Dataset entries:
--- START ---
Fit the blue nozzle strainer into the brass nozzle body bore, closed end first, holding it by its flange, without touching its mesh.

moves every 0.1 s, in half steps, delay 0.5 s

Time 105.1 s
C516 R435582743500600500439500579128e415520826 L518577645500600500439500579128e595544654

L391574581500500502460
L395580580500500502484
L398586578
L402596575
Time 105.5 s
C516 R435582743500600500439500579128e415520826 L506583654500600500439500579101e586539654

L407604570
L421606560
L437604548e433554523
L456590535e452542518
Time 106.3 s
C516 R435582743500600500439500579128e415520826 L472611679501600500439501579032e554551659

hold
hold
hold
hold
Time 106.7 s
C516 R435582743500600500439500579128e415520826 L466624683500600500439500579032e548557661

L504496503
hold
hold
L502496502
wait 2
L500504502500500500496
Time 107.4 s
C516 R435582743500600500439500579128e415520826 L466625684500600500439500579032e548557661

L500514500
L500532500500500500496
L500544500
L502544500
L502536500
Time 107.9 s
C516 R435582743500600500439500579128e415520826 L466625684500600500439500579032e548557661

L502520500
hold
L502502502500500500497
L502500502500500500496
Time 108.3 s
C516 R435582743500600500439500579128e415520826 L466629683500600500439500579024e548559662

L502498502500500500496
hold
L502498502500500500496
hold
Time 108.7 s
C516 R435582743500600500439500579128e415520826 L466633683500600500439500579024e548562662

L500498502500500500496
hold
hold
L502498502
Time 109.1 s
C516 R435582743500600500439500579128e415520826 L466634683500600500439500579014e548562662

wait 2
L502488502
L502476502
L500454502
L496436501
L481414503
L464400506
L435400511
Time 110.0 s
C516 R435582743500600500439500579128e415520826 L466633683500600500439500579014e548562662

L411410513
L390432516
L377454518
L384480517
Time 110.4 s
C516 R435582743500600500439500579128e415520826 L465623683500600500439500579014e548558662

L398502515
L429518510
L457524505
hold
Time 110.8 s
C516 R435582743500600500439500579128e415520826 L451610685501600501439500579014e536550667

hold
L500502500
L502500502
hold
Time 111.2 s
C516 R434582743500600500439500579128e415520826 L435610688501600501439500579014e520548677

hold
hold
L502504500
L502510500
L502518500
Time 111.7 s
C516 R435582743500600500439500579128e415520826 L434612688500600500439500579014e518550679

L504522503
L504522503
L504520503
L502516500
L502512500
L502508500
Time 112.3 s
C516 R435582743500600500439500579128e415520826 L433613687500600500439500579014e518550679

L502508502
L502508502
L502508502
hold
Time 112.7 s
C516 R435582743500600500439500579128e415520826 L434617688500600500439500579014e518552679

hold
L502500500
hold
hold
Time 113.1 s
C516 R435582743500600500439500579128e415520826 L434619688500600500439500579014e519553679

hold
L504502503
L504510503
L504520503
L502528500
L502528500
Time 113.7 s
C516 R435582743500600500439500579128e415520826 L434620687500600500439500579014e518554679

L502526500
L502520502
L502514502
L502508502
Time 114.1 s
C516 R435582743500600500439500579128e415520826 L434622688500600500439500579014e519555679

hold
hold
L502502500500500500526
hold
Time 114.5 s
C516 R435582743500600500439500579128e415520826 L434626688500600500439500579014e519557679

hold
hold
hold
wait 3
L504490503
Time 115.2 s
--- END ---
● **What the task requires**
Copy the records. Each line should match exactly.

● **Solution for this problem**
Fit the blue nozzle strainer into the brass nozzle body bore, closed end first, holding it by its flange, without touching its mesh.

moves every 0.1 s, in half steps, delay 0.5 s

Time 105.1 s
C516 R435582743500600500439500579128e415520826 L518577645500600500439500579128e595544654

L391574581500500502460
L395580580500500502484
L398586578
L402596575
Time 105.5 s
C516 R435582743500600500439500579128e415520826 L506583654500600500439500579101e586539654

L407604570
L421606560
L437604548e433554523
L456590535e452542518
Time 106.3 s
C516 R435582743500600500439500579128e415520826 L472611679501600500439501579032e554551659

hold
hold
hold
hold
Time 106.7 s
C516 R435582743500600500439500579128e415520826 L466624683500600500439500579032e548557661

L504496503
hold
hold
L502496502
wait 2
L500504502500500500496
Time 107.4 s
C516 R435582743500600500439500579128e415520826 L466625684500600500439500579032e548557661

L500514500
L500532500500500500496
L500544500
L502544500
L502536500
Time 107.9 s
C516 R435582743500600500439500579128e415520826 L466625684500600500439500579032e548557661

L502520500
hold
L502502502500500500497
L502500502500500500496
Time 108.3 s
C516 R435582743500600500439500579128e415520826 L466629683500600500439500579024e548559662

L502498502500500500496
hold
L502498502500500500496
hold
Time 108.7 s
C516 R435582743500600500439500579128e415520826 L466633683500600500439500579024e548562662

L500498502500500500496
hold
hold
L502498502
Time 109.1 s
C516 R435582743500600500439500579128e415520826 L466634683500600500439500579014e548562662

wait 2
L502488502
L502476502
L500454502
L496436501
L481414503
L464400506
L435400511
Time 110.0 s
C516 R435582743500600500439500579128e415520826 L466633683500600500439500579014e548562662

L411410513
L390432516
L377454518
L384480517
Time 110.4 s
C516 R435582743500600500439500579128e415520826 L465623683500600500439500579014e548558662

L398502515
L429518510
L457524505
hold
Time 110.8 s
C516 R435582743500600500439500579128e415520826 L451610685501600501439500579014e536550667

hold
L500502500
L502500502
hold
Time 111.2 s
C516 R434582743500600500439500579128e415520826 L435610688501600501439500579014e520548677

hold
hold
L502504500
L502510500
L502518500
Time 111.7 s
C516 R435582743500600500439500579128e415520826 L434612688500600500439500579014e518550679

L504522503
L504522503
L504520503
L502516500
L502512500
L502508500
Time 112.3 s
C516 R435582743500600500439500579128e415520826 L433613687500600500439500579014e518550679

L502508502
L502508502
L502508502
hold
Time 112.7 s
C516 R435582743500600500439500579128e415520826 L434617688500600500439500579014e518552679

hold
L502500500
hold
hold
Time 113.1 s
C516 R435582743500600500439500579128e415520826 L434619688500600500439500579014e519553679

hold
L504502503
L504510503
L504520503
L502528500
L502528500
Time 113.7 s
C516 R435582743500600500439500579128e415520826 L434620687500600500439500579014e518554679

L502526500
L502520502
L502514502
L502508502
Time 114.1 s
C516 R435582743500600500439500579128e415520826 L434622688500600500439500579014e519555679

hold
hold
L502502500500500500526
hold
Time 114.5 s
C516 R435582743500600500439500579128e415520826 L434626688500600500439500579014e519557679

hold
hold
hold
wait 3
L504490503
Time 115.2 s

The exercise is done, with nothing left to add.